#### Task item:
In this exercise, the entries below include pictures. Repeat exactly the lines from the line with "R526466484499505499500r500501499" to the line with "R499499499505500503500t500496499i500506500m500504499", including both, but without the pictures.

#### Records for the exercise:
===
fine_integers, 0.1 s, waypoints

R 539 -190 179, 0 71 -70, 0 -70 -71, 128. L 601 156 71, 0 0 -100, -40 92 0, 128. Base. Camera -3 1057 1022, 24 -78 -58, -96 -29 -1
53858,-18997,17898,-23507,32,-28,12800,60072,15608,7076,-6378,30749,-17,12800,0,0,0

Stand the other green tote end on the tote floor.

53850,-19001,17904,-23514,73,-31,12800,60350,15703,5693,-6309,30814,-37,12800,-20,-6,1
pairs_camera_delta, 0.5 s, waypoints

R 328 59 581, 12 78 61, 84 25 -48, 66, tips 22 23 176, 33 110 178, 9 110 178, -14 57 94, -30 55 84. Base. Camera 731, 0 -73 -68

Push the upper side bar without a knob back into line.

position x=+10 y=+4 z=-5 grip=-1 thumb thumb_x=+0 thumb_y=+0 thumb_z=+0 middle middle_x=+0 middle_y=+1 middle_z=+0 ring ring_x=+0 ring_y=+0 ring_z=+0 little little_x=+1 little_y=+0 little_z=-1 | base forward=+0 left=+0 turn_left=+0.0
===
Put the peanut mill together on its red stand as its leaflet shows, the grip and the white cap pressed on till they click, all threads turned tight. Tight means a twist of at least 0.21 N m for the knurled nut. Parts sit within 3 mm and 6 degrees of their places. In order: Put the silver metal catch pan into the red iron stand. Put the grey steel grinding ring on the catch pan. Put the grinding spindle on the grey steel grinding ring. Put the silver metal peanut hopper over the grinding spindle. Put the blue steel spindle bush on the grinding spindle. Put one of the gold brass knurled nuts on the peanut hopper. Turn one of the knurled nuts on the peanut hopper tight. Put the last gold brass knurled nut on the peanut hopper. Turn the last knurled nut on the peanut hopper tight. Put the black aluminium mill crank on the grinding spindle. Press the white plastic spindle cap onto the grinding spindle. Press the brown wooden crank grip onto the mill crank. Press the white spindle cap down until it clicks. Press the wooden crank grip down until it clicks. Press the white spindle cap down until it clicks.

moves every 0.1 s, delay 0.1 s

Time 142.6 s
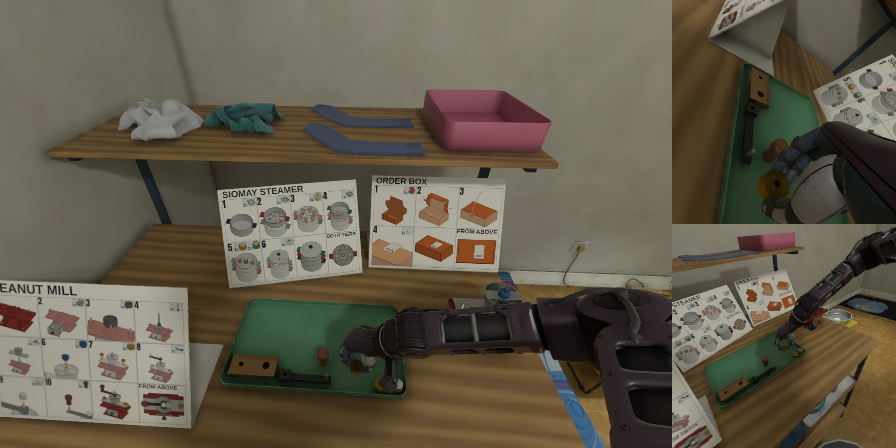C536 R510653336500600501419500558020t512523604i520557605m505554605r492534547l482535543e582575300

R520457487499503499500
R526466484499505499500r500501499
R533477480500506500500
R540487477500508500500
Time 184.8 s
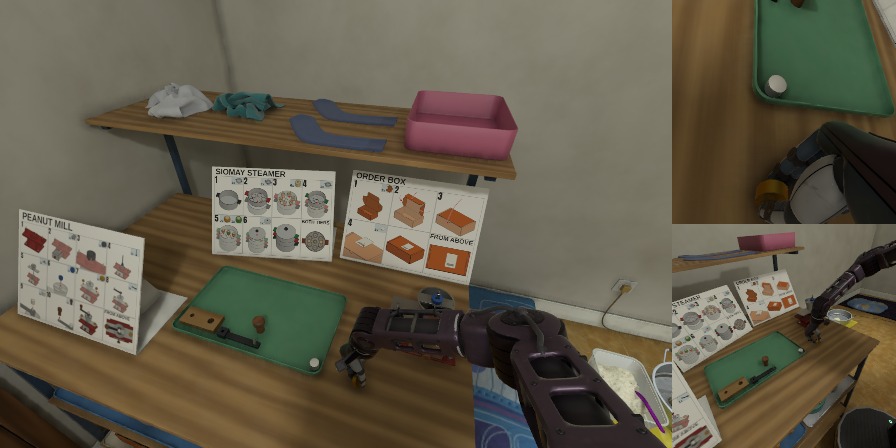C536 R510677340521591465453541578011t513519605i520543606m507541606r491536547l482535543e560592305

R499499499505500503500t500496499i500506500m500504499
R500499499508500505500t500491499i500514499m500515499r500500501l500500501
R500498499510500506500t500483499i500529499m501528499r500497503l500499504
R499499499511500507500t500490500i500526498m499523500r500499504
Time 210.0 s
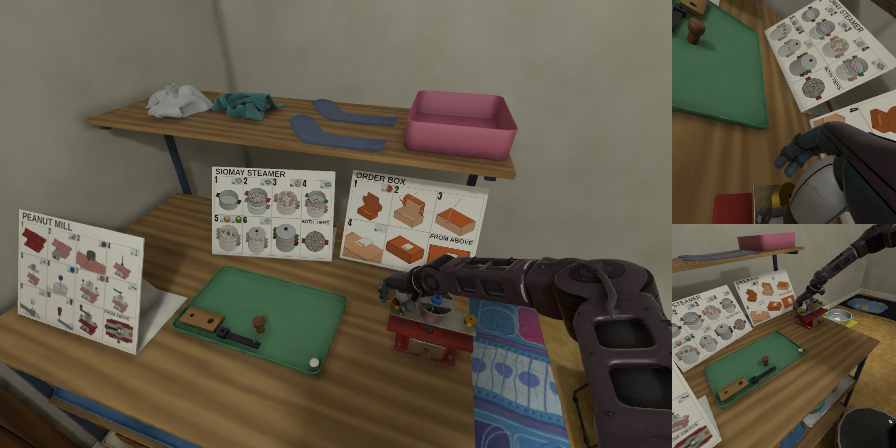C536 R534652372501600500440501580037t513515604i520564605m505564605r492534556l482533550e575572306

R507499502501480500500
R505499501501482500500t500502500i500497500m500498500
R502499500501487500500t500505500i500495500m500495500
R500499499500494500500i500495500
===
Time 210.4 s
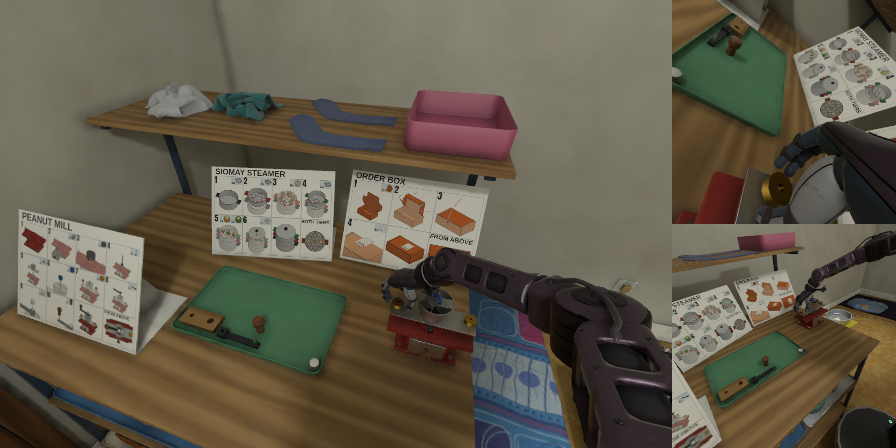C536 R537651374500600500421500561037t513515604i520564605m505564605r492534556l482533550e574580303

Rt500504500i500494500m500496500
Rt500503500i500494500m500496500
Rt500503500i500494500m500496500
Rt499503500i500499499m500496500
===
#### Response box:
R526466484499505499500r500501499
R533477480500506500500
R540487477500508500500
Time 184.8 s
C536 R510677340521591465453541578011t513519605i520543606m507541606r491536547l482535543e560592305

R499499499505500503500t500496499i500506500m500504499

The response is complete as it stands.